This study is currently recruiting participants. (see Contacts and Locations)
Verified October 2015 by University Health Network, Toronto
Sponsor:
Collaborators:
AstraZeneca
University of Toronto
Toronto General Hospital
Information provided by (Responsible Party):
David Z.I. Cherney, University Health Network, Toronto
ClinicalTrials.gov Identifier:
NCT02585804
First received: October 22, 2015
Last updated: NA
Last verified: October 2015
History: No changes posted
  Purpose
Patients with Focal Segmental Glomerulosclerosis (FSGS) constitute an increasing proportion of the total glomerulonephritis (GN) patient cohort in North America while FSGS is a risk factor for end stage renal failure. Current non-immunological FSGS therapies include the use of angiotensin converting enzyme inhibitors (ACEi) or angiotensin II receptor blockers (ARB), to reduce intraglomerular hypertension. Unfortunately, these agents lead to incomplete renal protection. The aim of the current study is to determine whether the addition of novel sodium glucose cotransport-2 inhibitors (SGLT2i) to standard of care leads to reduced intraglomerular pressure and suppression of proteinuria. We hypothesize that combination therapy of SGLT2i drugs and conventional RAASi results in additive renal protective effects in FSGS patients. A further goal is to examine mechanisms of SGLT2 inhibition by measuring renal hemodynamic function and sodium handling. Kidney function will be assessed in FSGS patients before and after an 8 week treatment with SGLT2i dapagliflozin.

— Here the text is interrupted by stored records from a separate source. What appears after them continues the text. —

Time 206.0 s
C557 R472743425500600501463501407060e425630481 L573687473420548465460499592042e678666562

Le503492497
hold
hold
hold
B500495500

Condition Intervention Phase
Focal Segmental Glomerulosclerosis
Drug: Dapagliflozin
Phase 4

Study Type: Interventional
Study Design: Endpoint Classification: Efficacy Study
Intervention Model: Single Group Assignment
Masking: Open Label
Primary Purpose: Treatment
Official Title: Treating to Reduce Albuminuria and Normalize Hemodynamic Function in Focal ScLerosis With dApagliflozin Trial Effects: "The TRANSLATE Study"

Resource links provided by NLM:


Further study details as provided by University Health Network, Toronto:

Primary Outcome Measures:
  • The change in Glomerular Filtration Rate (GFR) After an 8 week treatment with dapagliflozin [ Time Frame: Before and after an 8 week treatment with dapagliflozin ] [ Designated as safety issue: No ]
    Glomerular Filtration Rate (GFR, based on plasma inulin clearance) will be measured at baseline and after 8 weeks of treatment.


Secondary Outcome Measures:
  • The change in Effective Renal Plasma Flow (ERPF) After an 8 week treatment with dapagliflozin [ Time Frame: Before and after an 8 week treatment with dapagliflozin ] [ Designated as safety issue: No ]
    Effective Renal Plasma Flow (ERPF, based on paraaminohippurate plasma clearance) will be measured at baseline and after 8 weeks of treatment.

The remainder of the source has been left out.